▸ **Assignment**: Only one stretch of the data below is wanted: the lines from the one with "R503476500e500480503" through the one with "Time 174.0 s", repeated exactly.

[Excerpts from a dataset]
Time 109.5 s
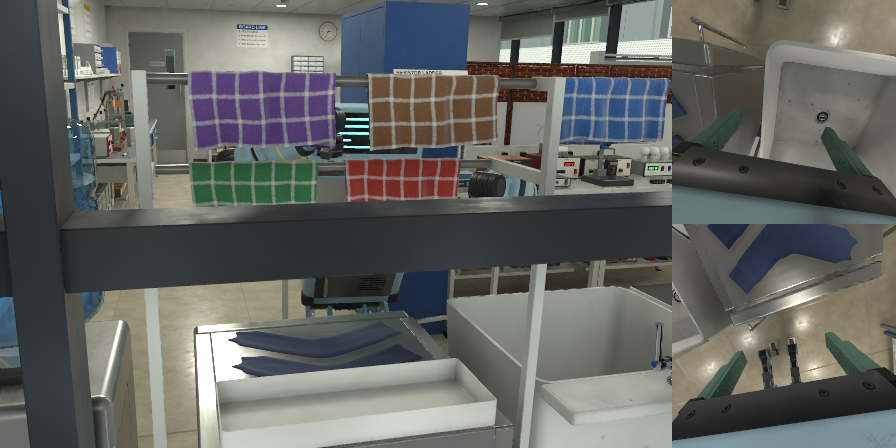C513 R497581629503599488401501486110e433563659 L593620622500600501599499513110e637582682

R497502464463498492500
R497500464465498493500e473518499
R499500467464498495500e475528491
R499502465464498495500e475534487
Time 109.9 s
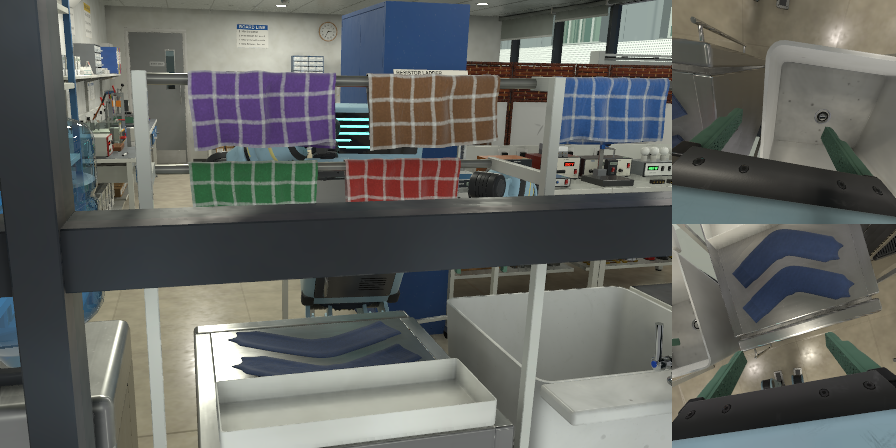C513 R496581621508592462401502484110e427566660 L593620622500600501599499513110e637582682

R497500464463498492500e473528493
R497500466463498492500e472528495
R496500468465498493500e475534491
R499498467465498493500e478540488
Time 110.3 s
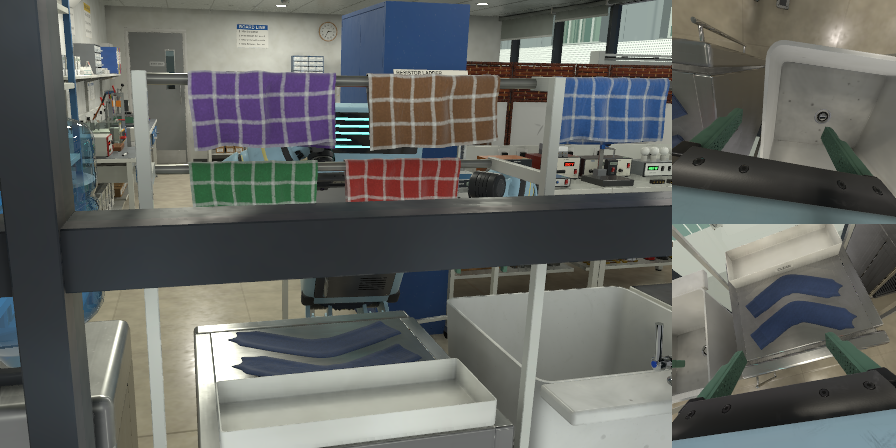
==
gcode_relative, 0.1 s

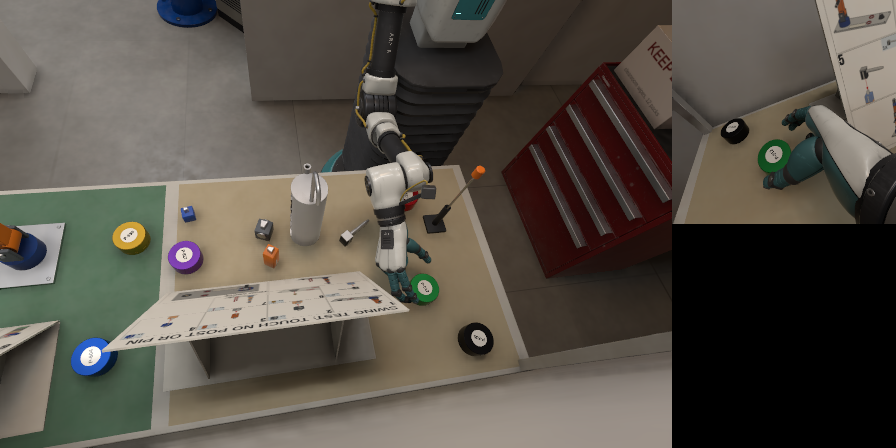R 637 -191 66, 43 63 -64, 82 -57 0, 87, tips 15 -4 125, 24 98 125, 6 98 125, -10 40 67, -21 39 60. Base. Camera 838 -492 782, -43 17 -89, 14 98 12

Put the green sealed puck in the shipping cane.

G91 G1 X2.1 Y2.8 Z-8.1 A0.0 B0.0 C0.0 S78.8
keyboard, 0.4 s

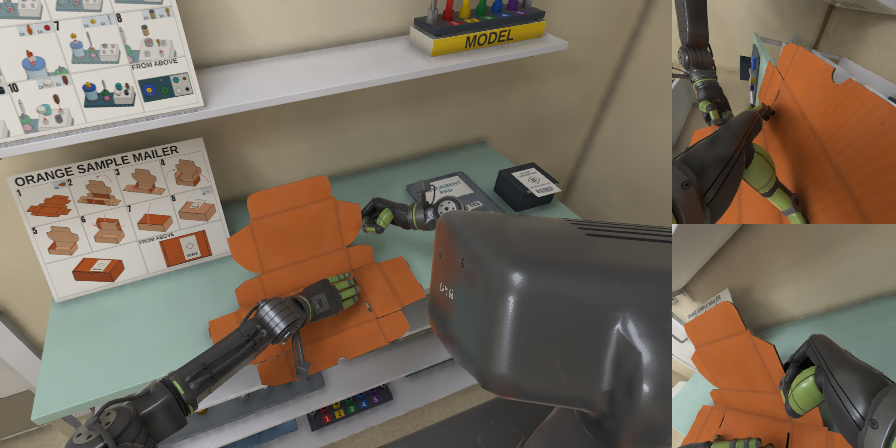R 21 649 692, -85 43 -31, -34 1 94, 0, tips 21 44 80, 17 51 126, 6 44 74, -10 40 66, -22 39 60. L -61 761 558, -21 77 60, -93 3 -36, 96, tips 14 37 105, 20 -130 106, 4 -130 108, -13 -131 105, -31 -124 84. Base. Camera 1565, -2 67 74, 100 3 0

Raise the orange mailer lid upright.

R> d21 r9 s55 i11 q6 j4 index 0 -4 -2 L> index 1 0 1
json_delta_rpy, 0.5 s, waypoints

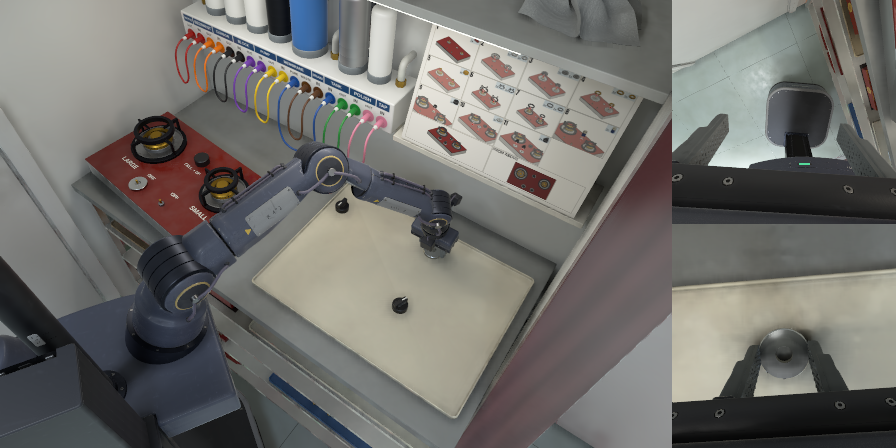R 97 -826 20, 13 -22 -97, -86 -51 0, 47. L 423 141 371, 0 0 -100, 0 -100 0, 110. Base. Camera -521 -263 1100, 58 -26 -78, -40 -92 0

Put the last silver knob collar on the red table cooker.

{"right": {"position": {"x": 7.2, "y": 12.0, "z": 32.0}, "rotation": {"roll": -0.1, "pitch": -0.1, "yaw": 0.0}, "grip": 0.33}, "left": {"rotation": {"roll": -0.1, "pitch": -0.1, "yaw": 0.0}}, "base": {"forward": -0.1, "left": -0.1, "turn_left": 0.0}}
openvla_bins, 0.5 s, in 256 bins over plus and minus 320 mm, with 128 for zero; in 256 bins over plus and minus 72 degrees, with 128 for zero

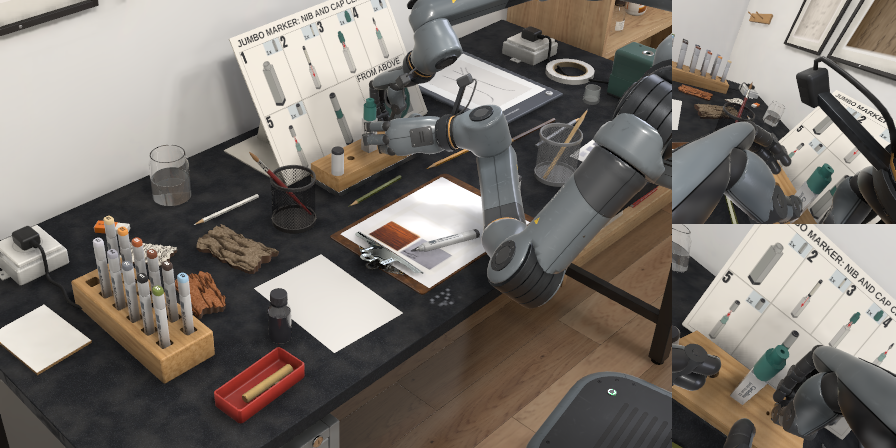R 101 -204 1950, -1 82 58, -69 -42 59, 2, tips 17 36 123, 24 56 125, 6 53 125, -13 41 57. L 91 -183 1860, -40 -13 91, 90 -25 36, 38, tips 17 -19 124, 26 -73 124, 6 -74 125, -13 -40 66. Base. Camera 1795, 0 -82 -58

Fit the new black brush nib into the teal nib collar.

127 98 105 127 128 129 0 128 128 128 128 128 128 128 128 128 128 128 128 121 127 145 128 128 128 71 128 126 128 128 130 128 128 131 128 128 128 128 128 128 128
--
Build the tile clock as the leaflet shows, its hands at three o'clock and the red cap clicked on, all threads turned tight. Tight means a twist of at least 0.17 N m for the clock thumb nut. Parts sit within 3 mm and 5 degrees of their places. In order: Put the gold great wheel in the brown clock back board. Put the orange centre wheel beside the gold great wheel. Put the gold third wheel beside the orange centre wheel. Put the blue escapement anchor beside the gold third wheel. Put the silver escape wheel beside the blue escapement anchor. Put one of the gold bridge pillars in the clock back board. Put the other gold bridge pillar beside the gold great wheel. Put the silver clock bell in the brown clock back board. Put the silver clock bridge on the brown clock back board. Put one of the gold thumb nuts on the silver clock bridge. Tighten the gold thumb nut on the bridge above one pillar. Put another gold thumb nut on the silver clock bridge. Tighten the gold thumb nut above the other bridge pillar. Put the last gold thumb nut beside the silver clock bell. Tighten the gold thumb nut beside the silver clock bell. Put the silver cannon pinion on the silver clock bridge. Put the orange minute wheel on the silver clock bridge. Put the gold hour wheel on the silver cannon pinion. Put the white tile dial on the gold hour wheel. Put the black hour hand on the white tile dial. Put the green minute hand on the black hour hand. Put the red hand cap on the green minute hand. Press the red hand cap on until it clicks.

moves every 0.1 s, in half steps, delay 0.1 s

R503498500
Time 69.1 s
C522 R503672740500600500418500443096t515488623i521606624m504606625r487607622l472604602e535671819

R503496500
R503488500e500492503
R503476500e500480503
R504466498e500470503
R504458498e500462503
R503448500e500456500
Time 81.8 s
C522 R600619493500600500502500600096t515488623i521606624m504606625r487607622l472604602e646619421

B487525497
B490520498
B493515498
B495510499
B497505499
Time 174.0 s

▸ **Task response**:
R503476500e500480503
R504466498e500470503
R504458498e500462503
R503448500e500456500
Time 81.8 s
C522 R600619493500600500502500600096t515488623i521606624m504606625r487607622l472604602e646619421

B487525497
B490520498
B493515498
B495510499
B497505499
Time 174.0 s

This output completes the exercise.